Let, $1 ≤ p ≤ ∞$. Show that, for any $x∈ \Bbb R$ and any $f∈L^p(\lambda)$ ,one has $T_x(f) (:= f(x+·) ∈ L^p$ and $||T_x(f)||_p = ||f||_p$
I started with indicator functions.
Let, $f=1_B$ for some Borel set, then $\int|T_x(f)|^p d\lambda = \int(1_{B+x})^p d\lambda= \int 1_{B+x} d\lambda = \lambda(B+x)=\lambda(B)=\int|f|^p d\lambda $
Similarly, for simple functions.
Taking increasing limits, same is true for non-negative measurable functions.

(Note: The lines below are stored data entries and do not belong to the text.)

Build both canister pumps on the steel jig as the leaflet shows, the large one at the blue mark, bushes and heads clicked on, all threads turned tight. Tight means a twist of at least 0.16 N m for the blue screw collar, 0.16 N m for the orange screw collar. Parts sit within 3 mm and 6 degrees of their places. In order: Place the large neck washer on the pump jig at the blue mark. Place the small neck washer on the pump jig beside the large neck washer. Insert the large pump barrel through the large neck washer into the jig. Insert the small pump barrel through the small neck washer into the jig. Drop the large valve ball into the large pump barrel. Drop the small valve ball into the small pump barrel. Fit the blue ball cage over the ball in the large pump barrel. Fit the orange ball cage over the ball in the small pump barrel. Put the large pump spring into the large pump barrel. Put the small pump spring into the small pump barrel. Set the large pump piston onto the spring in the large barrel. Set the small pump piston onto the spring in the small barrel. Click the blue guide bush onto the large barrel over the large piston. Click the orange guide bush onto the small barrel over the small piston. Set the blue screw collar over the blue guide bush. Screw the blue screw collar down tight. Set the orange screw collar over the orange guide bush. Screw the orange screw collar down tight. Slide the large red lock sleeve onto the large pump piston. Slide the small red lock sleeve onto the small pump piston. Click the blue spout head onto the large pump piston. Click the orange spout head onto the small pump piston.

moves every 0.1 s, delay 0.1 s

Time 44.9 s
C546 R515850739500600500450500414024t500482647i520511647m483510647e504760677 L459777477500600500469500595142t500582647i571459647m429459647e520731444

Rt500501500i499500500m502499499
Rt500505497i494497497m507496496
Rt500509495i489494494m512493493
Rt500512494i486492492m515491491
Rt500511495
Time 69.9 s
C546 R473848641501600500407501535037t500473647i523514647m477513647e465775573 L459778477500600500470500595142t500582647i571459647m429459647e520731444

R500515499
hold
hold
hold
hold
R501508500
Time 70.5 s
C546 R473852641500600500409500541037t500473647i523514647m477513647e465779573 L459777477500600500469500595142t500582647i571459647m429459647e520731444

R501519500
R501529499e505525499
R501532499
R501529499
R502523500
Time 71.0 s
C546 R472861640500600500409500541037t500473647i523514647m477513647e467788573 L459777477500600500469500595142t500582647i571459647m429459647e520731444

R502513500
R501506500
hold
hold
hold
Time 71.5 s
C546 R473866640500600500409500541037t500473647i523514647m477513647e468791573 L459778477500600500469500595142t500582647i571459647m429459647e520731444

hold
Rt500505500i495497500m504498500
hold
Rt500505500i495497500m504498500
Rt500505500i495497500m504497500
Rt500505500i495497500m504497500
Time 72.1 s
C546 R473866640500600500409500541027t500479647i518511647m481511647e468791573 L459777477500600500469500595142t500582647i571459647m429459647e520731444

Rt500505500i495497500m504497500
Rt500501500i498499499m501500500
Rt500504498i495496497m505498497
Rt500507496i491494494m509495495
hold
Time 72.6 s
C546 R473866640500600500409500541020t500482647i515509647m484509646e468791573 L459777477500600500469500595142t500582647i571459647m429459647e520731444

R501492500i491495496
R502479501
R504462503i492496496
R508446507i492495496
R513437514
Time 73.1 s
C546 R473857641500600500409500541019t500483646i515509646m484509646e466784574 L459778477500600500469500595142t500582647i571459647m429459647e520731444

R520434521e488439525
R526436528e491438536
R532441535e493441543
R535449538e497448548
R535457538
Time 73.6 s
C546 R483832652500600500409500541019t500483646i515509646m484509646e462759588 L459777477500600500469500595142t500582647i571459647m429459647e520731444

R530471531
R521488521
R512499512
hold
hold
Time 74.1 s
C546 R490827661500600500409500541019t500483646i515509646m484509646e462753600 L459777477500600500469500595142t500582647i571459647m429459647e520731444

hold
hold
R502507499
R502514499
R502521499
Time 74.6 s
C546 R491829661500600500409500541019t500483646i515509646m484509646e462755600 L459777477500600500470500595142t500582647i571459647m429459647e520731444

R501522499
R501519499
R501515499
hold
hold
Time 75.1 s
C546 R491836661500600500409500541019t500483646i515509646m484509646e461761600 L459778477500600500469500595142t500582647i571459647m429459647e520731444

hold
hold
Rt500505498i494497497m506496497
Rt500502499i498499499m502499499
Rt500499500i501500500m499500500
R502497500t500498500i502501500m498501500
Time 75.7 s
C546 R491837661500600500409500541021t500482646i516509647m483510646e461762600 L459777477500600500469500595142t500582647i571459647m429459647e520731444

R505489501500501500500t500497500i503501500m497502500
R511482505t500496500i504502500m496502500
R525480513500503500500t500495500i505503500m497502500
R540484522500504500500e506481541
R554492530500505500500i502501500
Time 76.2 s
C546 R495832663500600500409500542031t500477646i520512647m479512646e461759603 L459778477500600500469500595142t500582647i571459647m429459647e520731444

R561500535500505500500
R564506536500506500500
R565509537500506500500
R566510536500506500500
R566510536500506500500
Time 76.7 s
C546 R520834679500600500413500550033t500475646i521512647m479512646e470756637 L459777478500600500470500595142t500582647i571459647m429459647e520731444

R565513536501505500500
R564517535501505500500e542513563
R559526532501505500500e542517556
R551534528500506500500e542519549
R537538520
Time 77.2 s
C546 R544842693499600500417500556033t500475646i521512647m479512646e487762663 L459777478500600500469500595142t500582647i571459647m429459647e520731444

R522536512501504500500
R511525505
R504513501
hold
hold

Let, $f$ be measurable and thus, $f=f^+ - f^-$. Similarly, $T_x(f)={T_x(f)}^+ -{T_x(f)}^-$
$\int|T_x(f)|^p d\lambda = \int|T_x(f)^+ - T_x(f)^- |^p d\lambda =$
The terminal terms fit in nicely for the equality with terms of same form for $f$ , but how to deal with the mixed terms, like there will be terms of the form, $\int |T_x(f)^+|^l |T_x(f)^-|^{p-l} d\lambda$ , then how to manipulate these terms?
You should observe that at least one of $T_x(f)^+$ and $T_x(f)^-$ equals zero. Thus $$|T_x(f)|^p = |T_x(f)^+ - T_x(f)^-|^p = |T_x(f)^+|^p + |T_x(f)^-|^p.$$